DSC_0165These pants were actually the first thing I made from the book. Titled as “Thai pants” they have again two options: either two side pleats, or a gathered front. I opted for the latter, and it produced a rather cute pair of everyday pants with an elastic waist. They sort of balloon at the waist and then taper to become quite narrow at the ankles.

The grey ones are in mangalgiri cotton and the blue fabric is also cotton but slightly stiffer than mangalgiri with less drape. I got both at HP Singh in Nehru place (see here for a write up on Delhi cloth markets).

Unfortunately, as I write this, both pants are no longer in use. After a few wears, they both tore at exactly the same place–right near the seam at the crotch. I.e the tear was in the fabric, which meant that they were unrepairable. I am still wondering if I should have cut them on cross grain, without which there was too much stress on the fabric when the boy was playing around and doing leg splits (in imitation of his sister). I had initially loved the look of these, and given their simplicity was planning to make one for N too. Not surprisingly, older sister has refused this pattern! I won’t be making these anytime soon (unless perhaps I find some very small baby to sew for–someone is the 80cms range, who is not quite as rambunctious)! But besides that I need to figure out what went wrong with these. Because they are so cute!

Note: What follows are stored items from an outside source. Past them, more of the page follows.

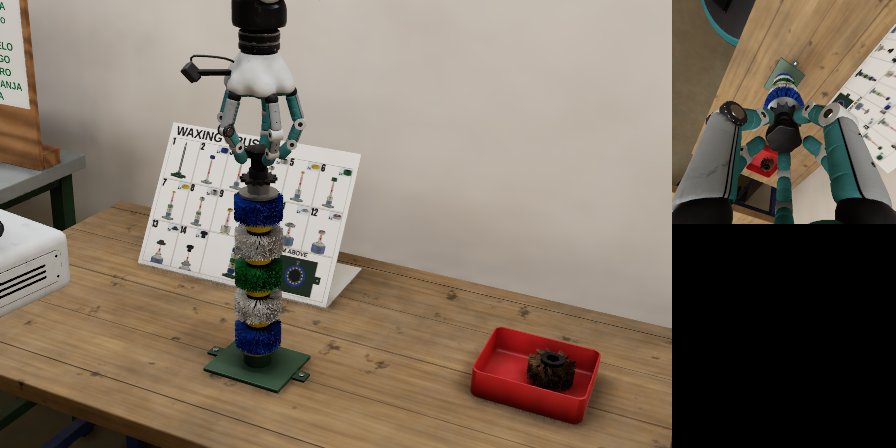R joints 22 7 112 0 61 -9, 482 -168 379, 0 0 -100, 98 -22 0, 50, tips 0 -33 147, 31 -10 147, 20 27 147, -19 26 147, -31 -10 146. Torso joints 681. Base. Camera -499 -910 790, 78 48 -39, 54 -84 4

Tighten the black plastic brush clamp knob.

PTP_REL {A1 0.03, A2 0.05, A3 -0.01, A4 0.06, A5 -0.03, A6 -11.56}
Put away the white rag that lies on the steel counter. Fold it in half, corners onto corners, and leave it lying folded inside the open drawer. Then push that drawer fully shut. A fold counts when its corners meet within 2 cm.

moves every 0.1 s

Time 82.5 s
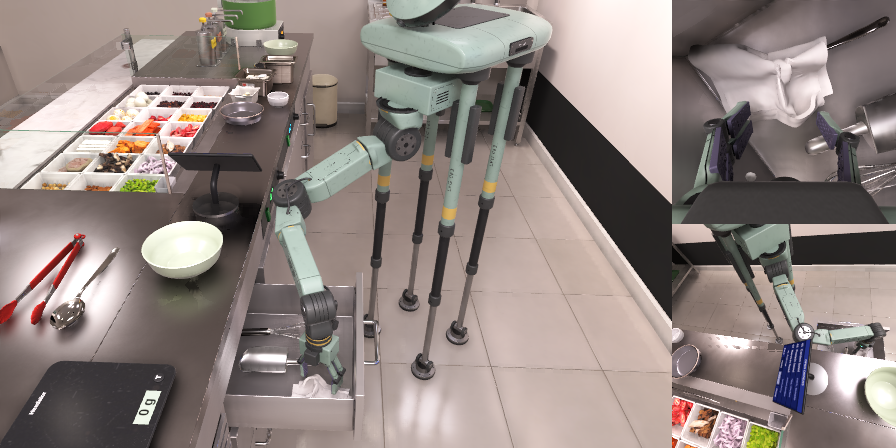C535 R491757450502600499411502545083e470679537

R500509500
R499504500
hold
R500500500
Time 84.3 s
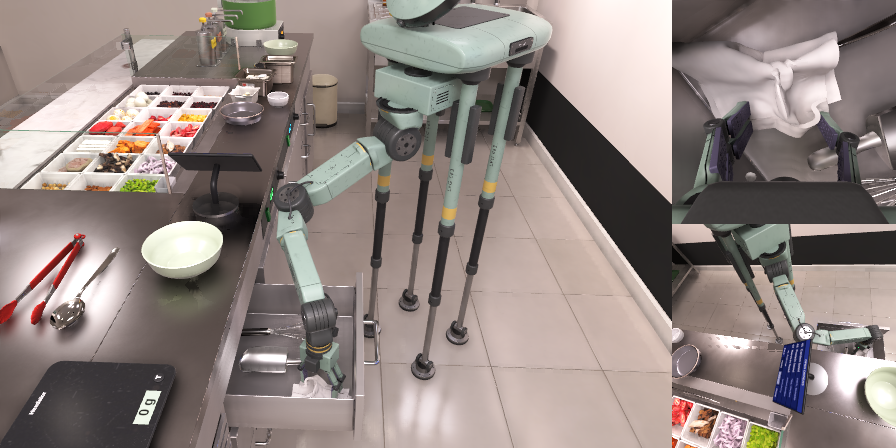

And that’s about it in terms of the book review. Despite the failure with pants, I still like this new addition to my collection of Japanese books. It has a good mix of standards, and for those interested also carries three patterns in adult sizes. And, I do like all the tops I made from it. There are still a few other pants to try, and I definitely want to make the blouse with cuffed sleeves for N. It will be good for cooler weather which I hope comes soon.